We were promoted to Pursers. I worked the Zoo whilst she stayed in First Class where she made sure I had first choice for my crew meal. We barely saw each other at work. She would drive us home and drop me off at the pub for a cleansing ale whilst she loaded the washing machine.

Then, in 1990, we applied for Cabin Service Director, the Boss job. She wasn’t successful so opted for a ground-based supervisors role at Heathrow where she soon earned her nickname of Malice. I was posted to Gatwick and joined Beach Fleet, or Brown and Broke as the Heathroids dubbed them.
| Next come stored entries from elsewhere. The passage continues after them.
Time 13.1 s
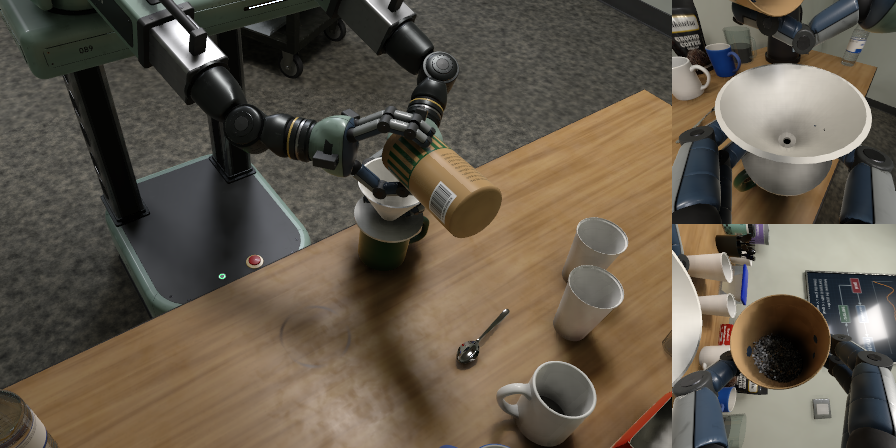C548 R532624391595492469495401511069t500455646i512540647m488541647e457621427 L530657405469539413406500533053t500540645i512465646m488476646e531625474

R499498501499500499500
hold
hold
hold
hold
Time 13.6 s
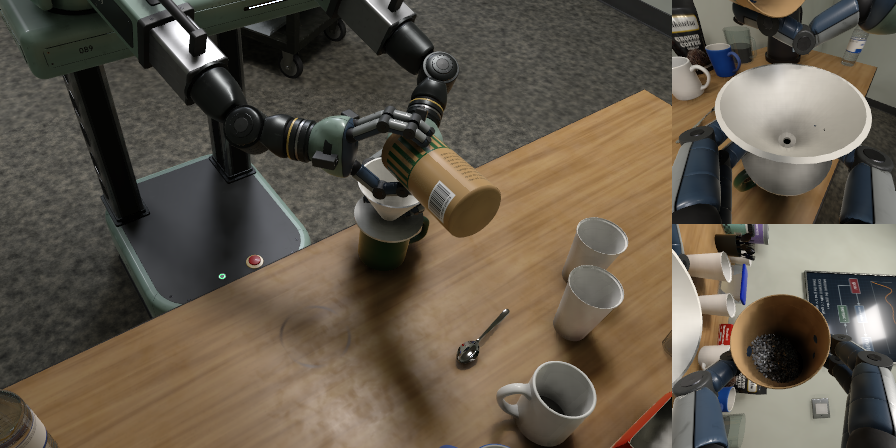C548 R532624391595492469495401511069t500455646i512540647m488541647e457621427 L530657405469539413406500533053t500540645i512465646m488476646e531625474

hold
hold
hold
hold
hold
The routes were mainly Africa and the Caribbean. The passengers were mostly holidaymakers and the crews were young and enthusiastic. Motivating them was easy, getting them out of trouble down route a bit more difficult. Despite not being on married rosters I was able to resist any temptation to stray. Besides, they all knew who I was married to and didn’t want any trouble.
I was seconded to USAir and spent 4 months in Baltimore, four in Pittsburg and four in Charlotte, shuttling back and forth across the Atlantic. Sometimes I would go weeks without seeing her. By the time Breakthrough, the £7 million culture change program came along and snapped me up I had virtually given up flying. Part of my Breakthrough Leadership training was intense introspection through cognitive behavioural therapy. I found a whole new world outside of flying. I became a crew manager and saw the industry in a totally different light. Alice hadn’t changed but I had. She was back flying again and although I wasn’t her line manager she expected me to listen to her moans and complaints after every trip.
I had problems of my own and not ones I could discuss with her. In quick succession I had a crew member in a US prison charged with rape, a young stewardess found dead in the shower in her hotel room, a senior crew member who failed to turn up for work was discovered three weeks later dead in his bed, a steward charging another with sexual assault and £1.3 million missing from duty free sales, embezzled by crew. My promotion to Head of Gatwick, which was considered a shoo-in, was turned down in favour of my young deputy. Godfrey had died in 2000, Ina, the following year. I was extremely stressed.
At lunchtime on 13 June 2001, I found myself on the top floor of the Waitrose multi-storey carpark, slumped over the steering wheel, sobbing uncontrollably. I sought help. I was signed off work with stress. My GP prescribed anti-depressives, BA appointed a counsellor. I went twice. Each time I spent the entire hour talking not about my problems but about my marriage. It was blindingly obvious what was wrong. Leaving BA was easy, leaving Alice a bit more tricky.
I had a boozy lunch with Richard and ended up with the Persian Rug. I came home and told Alice. I moved into the spare bedroom. When the Royal Amiri Flight job was dangled I grabbed and flew out to Qatar.
The divorce proceedings dragged on for another 2 years. We had agreed on my usual grounds for divorce ‘two years separation with consent’ but at the last minute she changed it to ‘adultery with an unknown woman’.
I suppose it gave her some satisfaction.
You must write the rest of it. I look forward to the Croydon episode. I am sure you could get your autobiography published.